Given: \int_{-1}^{1} \log \left(\frac{2-x}{2+x}\right){\mathrm{dx}}


\mathrm{I}=\int_{-1}^{1} \log \left(\frac{2-x}{2+x}\right) \mathrm{dx}

Firstly, we check f (x) is odd or even.

Let   f(x)=\log \left(\frac{2-x}{2+x}\right)

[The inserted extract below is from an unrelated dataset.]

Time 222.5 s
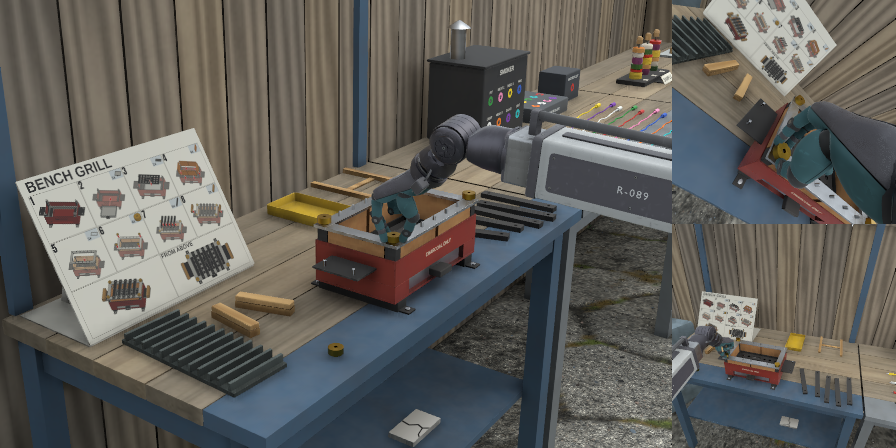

\begin{aligned} \mathrm{f}(-\mathrm{x}) &=\log \left(\frac{2+x}{2-x}\right) \\\\ &=\log (2+x)-\log (2-x) \end{aligned}


            \begin{aligned} &=-[\log (2-x)-\log (2+x)] \\\\ &=-{\log \left(\frac{2-x}{2+x}\right)} \\\\ &=-\mathrm{f}(\mathrm{x}) \end{aligned}

\Rightarrow \mathrm{f}(-\mathrm{x})=-\mathrm{f}(\mathrm{x}) \Rightarrow \mathrm{f}(\mathrm{x}) is an odd function.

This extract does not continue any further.